From education to employment

Apprentice star urges future business leaders to avoid mistakes of the past

group of people at a panel discussion

On Friday 16 February, the day before he turned 80, Mr Hewer, a resident of Northamptonshire, joined a panel of guests including James Smith, Deputy Chief Finance Officer for West Northamptonshire Council, financial health advisor Cameron Waldron, CEO of Commsave Credit Union Dominic Masterson, and wellbeing specialist Mita Unalkat.

After opening presentations by the panel in which they shared their most enlightening experiences and explained their part in the world of business and accounting, they took part in question-and-answer sessions and workshops with the students.  

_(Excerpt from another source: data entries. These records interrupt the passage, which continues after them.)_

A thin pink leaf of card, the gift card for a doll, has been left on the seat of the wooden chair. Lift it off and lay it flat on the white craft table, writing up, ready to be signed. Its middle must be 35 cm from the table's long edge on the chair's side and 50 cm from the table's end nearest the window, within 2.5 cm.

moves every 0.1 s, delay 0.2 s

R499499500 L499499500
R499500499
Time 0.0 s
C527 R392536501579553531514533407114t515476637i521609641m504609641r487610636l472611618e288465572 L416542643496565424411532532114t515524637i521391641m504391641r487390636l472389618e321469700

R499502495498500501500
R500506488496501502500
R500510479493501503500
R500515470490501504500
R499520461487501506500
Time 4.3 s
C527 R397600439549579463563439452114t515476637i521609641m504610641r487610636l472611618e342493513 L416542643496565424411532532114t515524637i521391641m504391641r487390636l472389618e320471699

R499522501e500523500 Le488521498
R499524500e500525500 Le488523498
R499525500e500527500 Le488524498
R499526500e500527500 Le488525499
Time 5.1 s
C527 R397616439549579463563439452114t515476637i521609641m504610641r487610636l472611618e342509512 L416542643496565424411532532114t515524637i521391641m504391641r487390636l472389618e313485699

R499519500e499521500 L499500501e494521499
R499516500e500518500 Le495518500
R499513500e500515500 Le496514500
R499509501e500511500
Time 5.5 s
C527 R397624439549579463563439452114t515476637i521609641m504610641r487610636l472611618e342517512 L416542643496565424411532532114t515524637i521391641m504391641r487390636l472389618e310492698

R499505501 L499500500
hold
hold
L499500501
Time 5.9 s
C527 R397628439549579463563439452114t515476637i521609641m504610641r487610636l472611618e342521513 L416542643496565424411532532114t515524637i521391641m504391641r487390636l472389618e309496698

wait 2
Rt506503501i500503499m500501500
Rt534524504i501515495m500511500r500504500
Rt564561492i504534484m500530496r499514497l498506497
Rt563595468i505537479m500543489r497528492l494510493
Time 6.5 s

Mr Hewer told students that he had lived and worked through a period where a financially successful Britain had been taken for granted and that it was up to them to pull the country out of its current malaise.

Mr Hewer said the optimism of the 1960s had faded, British brands had been sold abroad and that industries created in Britain were now centred elsewhere in the world.

He said:

“Few countries have allowed their misguided sense of exceptionalism and the scourge of short-termism to damage their interests as we have done.

“A perception of many is that Britain has a uniquely superior role in world history, politics, culture and value, and these beliefs are perpetuated through education and political discourse, who can forget Boris Johnson saying, ‘we are leading the world’, no matter what he was talking about.

“Over confidence, delusion and self-importance are unjustified and will continue to come at a heavy price unless the next generation of business leaders, and that’s you, wipe away the malaise that has held us back in every area of our national lives for so very long.”

Mr Hewer warned students against the urge to make a quick profit and that if the UK wanted to compete on an international level, businesses and politicians must make longer term commitments to education, research, innovation and skills.

Dr Louise Atkinson, UON’s Deputy Head of Subject for Strategy and International Business planned the event and said it was organised as a professional business conference.

She said:

“I remember my first business conference in my 20s. I had a degree, but I was nervous and intimidated, I hardly spoke to anyone.

“Not only will students now understand how to maximise the benefits of events they attend in the future and have learned more about the world of business, I also hope they have been inspired by some of the exceptional experiences they’ve heard about.”